Autora del cuento infantil Zapalinamé (Editorial Pape, 2017), así como de relatos y poemas otros para adultos que han sido antologados en diversas publicaciones, Elena Gómez ha hecho que sus hijos vean la lectura como un refugio y un aprendizaje.

“Para mí ha sido muy grato ver cómo mis hijos piden libros de regalo a un nivel impresionante, ya que hay momentos en que se leen libros de 200 páginas de un día para otro”, relató a Zócalo.

“Yo enseñé a mis hijos a leer según el método del doctor Glenn Doman en donde, de cierta manera, se relaciona a la lectura con el amor de mamá.

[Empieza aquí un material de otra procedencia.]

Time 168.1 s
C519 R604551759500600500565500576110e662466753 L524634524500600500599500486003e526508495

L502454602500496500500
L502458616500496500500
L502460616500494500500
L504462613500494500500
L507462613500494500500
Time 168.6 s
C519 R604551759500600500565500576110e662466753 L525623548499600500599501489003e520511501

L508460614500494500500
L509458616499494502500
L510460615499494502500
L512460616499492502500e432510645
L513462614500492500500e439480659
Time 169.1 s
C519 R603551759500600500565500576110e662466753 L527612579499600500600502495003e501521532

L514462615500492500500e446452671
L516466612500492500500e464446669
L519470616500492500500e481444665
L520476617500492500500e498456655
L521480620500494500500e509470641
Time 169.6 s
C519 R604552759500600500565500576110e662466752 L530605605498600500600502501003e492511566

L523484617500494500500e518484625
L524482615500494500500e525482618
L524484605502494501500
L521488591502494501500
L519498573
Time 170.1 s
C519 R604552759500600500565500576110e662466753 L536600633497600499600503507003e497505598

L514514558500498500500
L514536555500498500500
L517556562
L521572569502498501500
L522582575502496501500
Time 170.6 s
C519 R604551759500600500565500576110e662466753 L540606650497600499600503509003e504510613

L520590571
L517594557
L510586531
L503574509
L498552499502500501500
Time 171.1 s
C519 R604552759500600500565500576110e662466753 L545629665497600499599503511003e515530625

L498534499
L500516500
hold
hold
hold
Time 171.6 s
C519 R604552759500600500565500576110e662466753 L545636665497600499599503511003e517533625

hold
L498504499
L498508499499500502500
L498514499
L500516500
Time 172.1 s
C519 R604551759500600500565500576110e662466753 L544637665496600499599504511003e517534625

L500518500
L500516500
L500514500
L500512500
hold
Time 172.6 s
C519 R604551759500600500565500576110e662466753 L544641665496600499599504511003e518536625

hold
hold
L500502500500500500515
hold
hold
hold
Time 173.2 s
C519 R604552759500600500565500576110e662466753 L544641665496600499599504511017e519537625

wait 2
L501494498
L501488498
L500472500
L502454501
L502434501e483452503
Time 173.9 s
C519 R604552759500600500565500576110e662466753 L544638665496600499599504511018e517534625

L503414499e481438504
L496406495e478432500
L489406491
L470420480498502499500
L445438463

A medida que los niños crecen y entran a la escuela, este método también ayuda a su relación con sus compañeros y sus maestros, pero es también la manera ideal para que ellos desde pequeños comiencen a cuestionar, a reflexionar”, detalló la escritora.

La lectura es libertad, como pensó El Quijote, el popular personaje creado por Miguel de Cervantes. Esto porque ofrece la posibilidad de comprender otros puntos de vista en un mundo lleno de diversidad. Para Gómez, esta libertad parte desde el niño hacia el mundo que lo rodea.

“Creo que lo primero que hará que un niño se acerque a un libro y lea para toda su vida, es tener la libertad de escoger el libro que quiere, por los colores, por la portada o por lo que sea. Tiene que ser un libro atractivo para él, esta libertad de elección hará que comprenda que leer es un acto liberador y placentero. Además, también sabrá que hay un mundo ahí afuera con otros puntos de vista que no tienen por qué encajar con el suyo: el del autor y los personajes”, mencionó.